Abstract:
Clutter reduction is accomplished by dividing the sampling times of received radar signals into blocks containing a plurality of sampling times. The average clutter value in each block is estimated by averaging the signal returns for the sampling times in the block. Block average clutter values are time positioned at a selected sampling time position in a block and a smooth function with continuous first and second derivatives is passed through the average clutter value points. In a preferred embodiment the smooth function is a cubic spline comprising third order polynomial segments between average clutter value points. Clutter values at the sampling points are extracted from the smooth function and respectively subtracted from the received radar signals. A clutter sensor examines the resulting radar signals for clutter distortion and eliminates radar signals that are not substantially clutter free.

Description:
BACKGROUND OF THE INVENTION 
     1. Field of the Invention 
     The invention relates to radar signal reception and more particularly to clutter suppression for received radar signals. 
     2. Description of the Prior Art 
     The primary function of a weather radar system is to provide accurate estimates of the first three spectral moments: hydrometeor reflectivity, mean radial velocity, and doppler spectral width. It is well known that ground clutter seriously biases the radar estimates of these first three spectral moments of radar weather returns. Consequently, clutter suppression is essential when accurate spectral moment estimates are desired.
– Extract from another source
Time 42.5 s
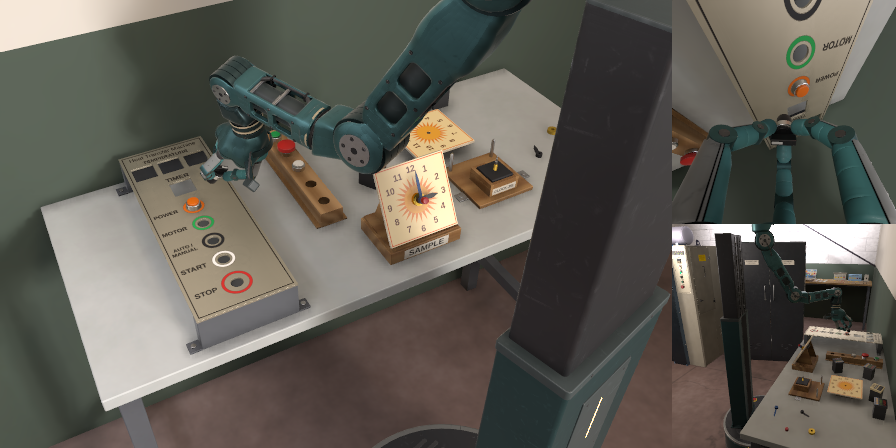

Some clutter suppression techniques employed in the prior art tend to distort the radar signal spectrum, thereby biasing the weather radar signal spectral moment estimates and defeating the clutter suppression purpose. 
     Clutter reduction techniques exist for coherent and non-coherent radar systems. The clutter reduction techniques of the prior art for non-coherent radars provide less effective clutter suppression than do clutter reduction techniques of the prior art for coherent radars. Hence, the discussion to follow will be limited to coherent radar systems and clutter reduction techniques for suppressing clutter in such systems. 
     A frequently used coherent weather radar technique for Suppressing clutter passes coherently detected I and Q components of a temporal signal series through time-invariant high pass filters with clutter rejection bands around zero frequency. To preclude weather spectral distortion by the clutter filter, the lowest frequency in the weather spectra is positioned in the pass band of the filter at a frequency that is at least three times the 3 dB cut-off frequency of the filter. Clutter filters employed in the prior art systems are of two classes, finite impulse response (FIR) and infinite impulse response (IIR) time-invariant high pass filters. Time-invariant high pass filter design is straight forward. In these designs, steady state filter parameters are selected to achieve a specified stopband attenuation, stopband width, transition bandwidth, and passband ripple. 
     In weather radars, time-invariant high pass filters often perform more poorly than expected. Since time-invariant filters are designed on the basis of a received infinite pulse train, realized clutter attenuation for an actual finite pulse train, coupled to a weather radar receiver, may be less than the specified filter stopband attenuation. For example, it is not uncommon for an IIR filter designed for 50 dB stopband attenuation, operating on a finite length pulse train, to provide only 20 dB attenuation in the stopband. 
     A weather radar clutter suppression technique, of the prior art, which may provide greater clutter rejection than that provided by FIR and IIR filters, compares the shape and amplitude of the received signal autocorrelation function to the shape and amplitude of the autocorrelation functions of assumed models of weather and clutter to estimate the spectral moments of the received weather and clutter signals. This technique requires accurate models of clutter and weather signal returns. These models are difficult to achieve with sufficient accuracy to provide desired weather moment estimate accuracies. 
     A related technique compares the spectral shape of the received signal-plus-clutter to shapes of postulated signal-plus-clutter curves to extract the weather spectral moments. The accuracy of this technique depends on the accuracy of the assumed signal plus clutter models. Spectral modelling of signal plus clutter is no less difficult than that of autocorrelation modeling of weather plus clutter returns. 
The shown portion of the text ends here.